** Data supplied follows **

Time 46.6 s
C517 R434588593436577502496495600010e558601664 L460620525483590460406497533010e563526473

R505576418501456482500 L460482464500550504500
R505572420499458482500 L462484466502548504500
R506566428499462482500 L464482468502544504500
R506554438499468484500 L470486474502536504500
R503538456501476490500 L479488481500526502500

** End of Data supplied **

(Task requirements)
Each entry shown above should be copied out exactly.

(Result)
Time 46.6 s
C517 R434588593436577502496495600010e558601664 L460620525483590460406497533010e563526473

R505576418501456482500 L460482464500550504500
R505572420499458482500 L462484466502548504500
R506566428499462482500 L464482468502544504500
R506554438499468484500 L470486474502536504500
R503538456501476490500 L479488481500526502500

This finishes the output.